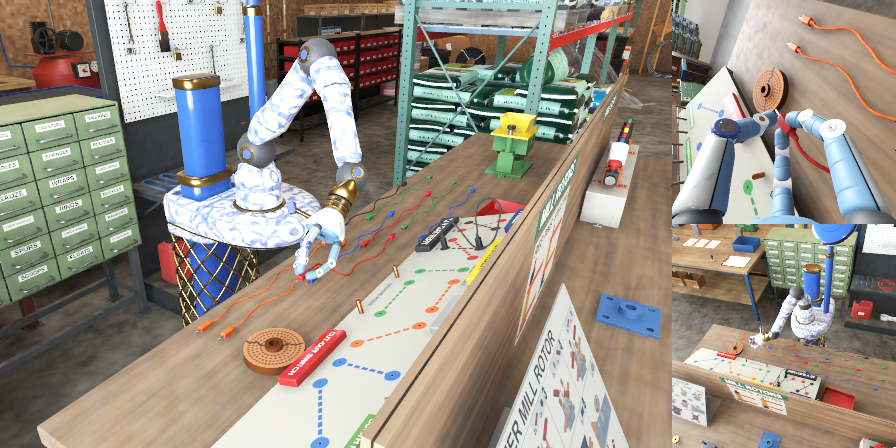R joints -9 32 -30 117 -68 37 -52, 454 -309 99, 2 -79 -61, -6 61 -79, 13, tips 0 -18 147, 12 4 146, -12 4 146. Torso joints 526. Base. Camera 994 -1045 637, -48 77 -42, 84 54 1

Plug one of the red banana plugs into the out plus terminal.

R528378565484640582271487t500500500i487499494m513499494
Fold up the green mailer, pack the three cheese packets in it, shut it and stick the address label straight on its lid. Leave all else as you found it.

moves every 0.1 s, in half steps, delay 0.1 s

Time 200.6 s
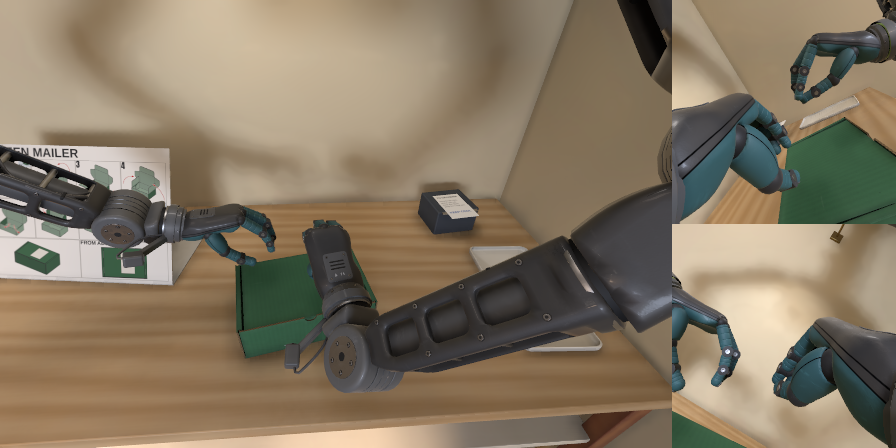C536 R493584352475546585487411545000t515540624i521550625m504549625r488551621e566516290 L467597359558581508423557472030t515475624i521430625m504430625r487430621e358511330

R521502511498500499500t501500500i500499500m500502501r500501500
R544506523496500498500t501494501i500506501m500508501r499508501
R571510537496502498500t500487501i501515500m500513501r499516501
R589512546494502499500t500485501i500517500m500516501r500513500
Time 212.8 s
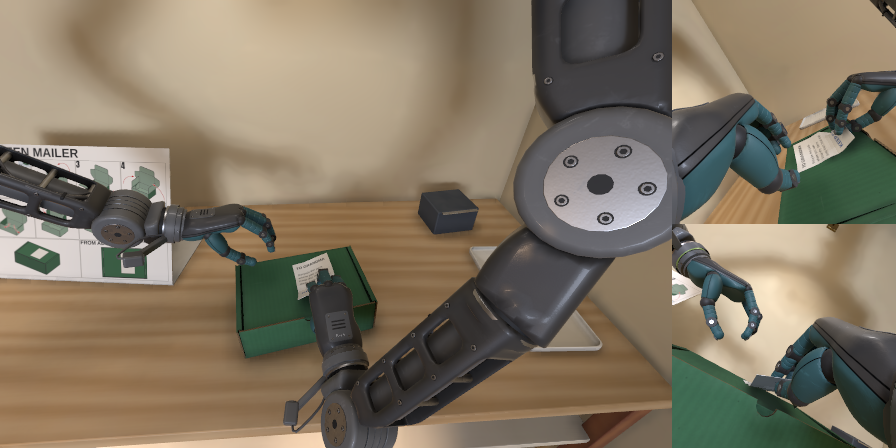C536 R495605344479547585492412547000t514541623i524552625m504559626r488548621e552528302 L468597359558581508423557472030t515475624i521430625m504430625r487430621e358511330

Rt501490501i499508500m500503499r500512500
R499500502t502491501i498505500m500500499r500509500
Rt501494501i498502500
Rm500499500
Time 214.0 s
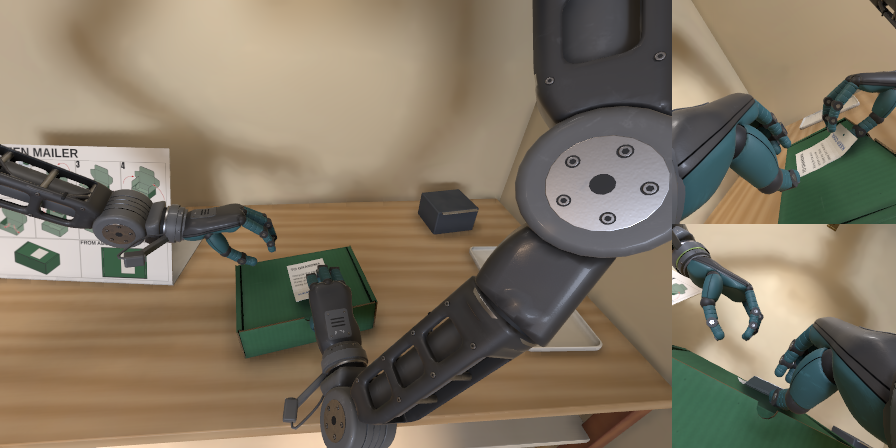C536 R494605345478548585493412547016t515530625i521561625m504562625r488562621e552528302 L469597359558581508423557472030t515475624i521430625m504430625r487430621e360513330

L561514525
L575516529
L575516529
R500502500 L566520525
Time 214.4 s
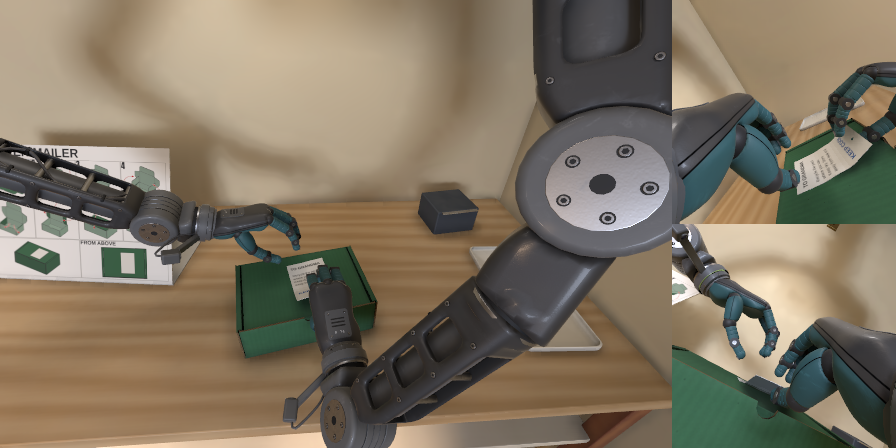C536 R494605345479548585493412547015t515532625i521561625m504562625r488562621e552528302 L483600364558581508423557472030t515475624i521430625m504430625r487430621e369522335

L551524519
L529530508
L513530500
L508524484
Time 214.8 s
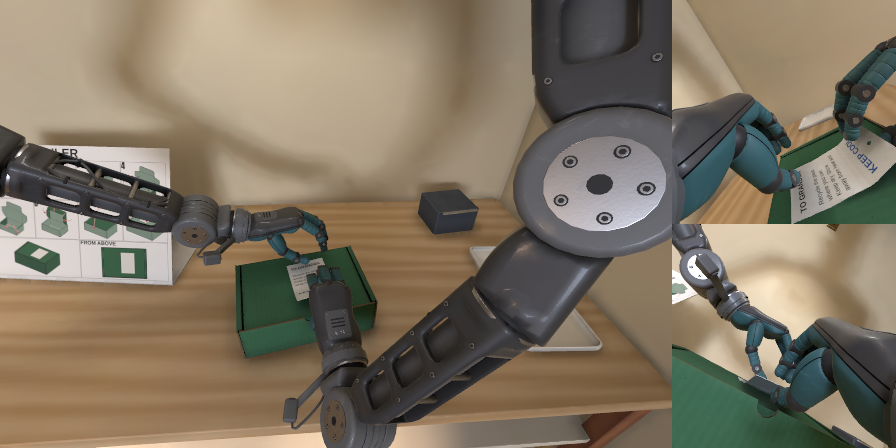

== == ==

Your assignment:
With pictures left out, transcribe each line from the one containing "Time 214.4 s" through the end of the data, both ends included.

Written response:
Time 214.4 s
C536 R494605345479548585493412547015t515532625i521561625m504562625r488562621e552528302 L483600364558581508423557472030t515475624i521430625m504430625r487430621e369522335

L551524519
L529530508
L513530500
L508524484
Time 214.8 s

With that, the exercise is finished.